Docker Configuration
Since we defined a "synapse-worker-template" and "synapse-media-template" in the previous Docker Compose section, these are very simple to define just below our main Synapse container:
synapse:
<<: *synapse-template
client-sync1:
<<: *synapse-worker-template
command: run --config-path=/data/homeserver.yaml --config-path=/data/workers/client_sync1.yaml
healthcheck:
test: curl -fSs --unix-socket /sockets/synapse_replication_client_sync1.sock http://localhost/health
federation-reader1:
<<: *synapse-worker-template
command: run --config-path=/data/homeserver.yaml --config-path=/data/workers/federation_reader1.yaml
healthcheck:
test: curl -fSs --unix-socket /sockets/synapse_inbound_federation_reader1.sock http://localhost/health
media1:
<<: *synapse-media-template
command: run --config-path=/data/homeserver.yaml --config-path=/data/workers/media1.yaml
healthcheck:
test: curl -fSs --unix-socket /sockets/synapse_replication_media1.sock http://localhost/health
rooms1:
<<: *synapse-worker-template
command: run --config-path=/data/homeserver.yaml --config-path=/data/workers/rooms1.yaml
healthcheck:
test: curl -fSs --unix-socket /sockets/synapse_inbound_rooms1.sock http://localhost/health
rooms2:
<<: *synapse-worker-template
command: run --config-path=/data/homeserver.yaml --config-path=/data/workers/rooms2.yaml
healthcheck:
test: curl -fSs --unix-socket /sockets/synapse_inbound_rooms2.sock http://localhost/health
rooms3:
<<: *synapse-worker-template
command: run --config-path=/data/homeserver.yaml --config-path=/data/workers/rooms3.yaml
healthcheck:
test: curl -fSs --unix-socket /sockets/synapse_inbound_rooms3.sock http://localhost/health
rooms4:
<<: *synapse-worker-template
command: run --config-path=/data/homeserver.yaml --config-path=/data/workers/rooms4.yaml
healthcheck:
test: curl -fSs --unix-socket /sockets/synapse_inbound_rooms4.sock http://localhost/health
sender1:
<<: *synapse-worker-template
command: run --config-path=/data/homeserver.yaml --config-path=/data/workers/sender1.yaml
healthcheck:
test: curl -fSs --unix-socket /sockets/synapse_replication_sender1.sock http://localhost/health
sender2:
<<: *synapse-worker-template
command: run --config-path=/data/homeserver.yaml --config-path=/data/workers/sender2.yaml
healthcheck:
test: curl -fSs --unix-socket /sockets/synapse_replication_sender2.sock http://localhost/health
sender3:
<<: *synapse-worker-template
command: run --config-path=/data/homeserver.yaml --config-path=/data/workers/sender3.yaml
healthcheck:
test: curl -fSs --unix-socket /sockets/synapse_replication_sender3.sock http://localhost/health
sender4:
<<: *synapse-worker-template
command: run --config-path=/data/homeserver.yaml --config-path=/data/workers/sender4.yaml
healthcheck:
test: curl -fSs --unix-socket /sockets/synapse_replication_sender4.sock http://localhost/health
tasks1:
<<: *synapse-worker-template
command: run --config-path=/data/homeserver.yaml --config-path=/data/workers/tasks1.yaml
healthcheck:
test: curl -fSs --unix-socket /sockets/synapse_replication_tasks1.sock http://localhost/health
The "healthcheck" sections just need to match the socket name from each worker's config file - the /health endpoint listens on both replication and inbound sockets, so you can use either, depending on what the worker has available.

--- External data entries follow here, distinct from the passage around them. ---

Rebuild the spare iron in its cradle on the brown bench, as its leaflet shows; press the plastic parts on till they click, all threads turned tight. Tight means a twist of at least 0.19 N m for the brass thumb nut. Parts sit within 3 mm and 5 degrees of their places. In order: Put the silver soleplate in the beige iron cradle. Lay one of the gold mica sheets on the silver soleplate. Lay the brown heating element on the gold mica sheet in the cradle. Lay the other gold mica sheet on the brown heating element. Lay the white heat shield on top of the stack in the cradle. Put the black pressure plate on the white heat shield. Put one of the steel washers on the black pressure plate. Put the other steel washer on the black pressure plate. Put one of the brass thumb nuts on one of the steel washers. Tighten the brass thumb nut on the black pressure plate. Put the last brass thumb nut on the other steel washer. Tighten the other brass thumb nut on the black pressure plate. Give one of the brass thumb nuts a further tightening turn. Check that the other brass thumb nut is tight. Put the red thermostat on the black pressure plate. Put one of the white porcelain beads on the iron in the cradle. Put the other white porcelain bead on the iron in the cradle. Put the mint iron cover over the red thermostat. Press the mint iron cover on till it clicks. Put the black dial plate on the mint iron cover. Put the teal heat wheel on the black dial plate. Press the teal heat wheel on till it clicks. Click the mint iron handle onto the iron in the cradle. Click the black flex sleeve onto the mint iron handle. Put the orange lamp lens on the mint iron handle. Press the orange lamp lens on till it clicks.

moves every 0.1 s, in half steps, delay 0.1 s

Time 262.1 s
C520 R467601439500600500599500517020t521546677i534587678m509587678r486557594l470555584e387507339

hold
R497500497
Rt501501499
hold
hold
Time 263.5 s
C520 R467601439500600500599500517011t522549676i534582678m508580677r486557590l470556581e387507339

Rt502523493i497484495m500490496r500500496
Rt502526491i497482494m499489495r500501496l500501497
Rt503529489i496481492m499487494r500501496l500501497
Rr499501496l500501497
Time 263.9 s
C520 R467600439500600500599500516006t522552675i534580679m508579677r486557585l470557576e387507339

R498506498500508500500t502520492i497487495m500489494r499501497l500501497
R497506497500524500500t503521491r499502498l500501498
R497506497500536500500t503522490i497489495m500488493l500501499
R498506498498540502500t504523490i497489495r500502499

This allows Docker to test whether the container is running, so it can be automatically restarted if there are any issues.
With all of the configuration sections above in place, and the Nginx upstream configuration from the previous section, all you should need to do now is run docker compose down && docker compose up -d to bring up Synapse with the new configuration and a much higher capacity!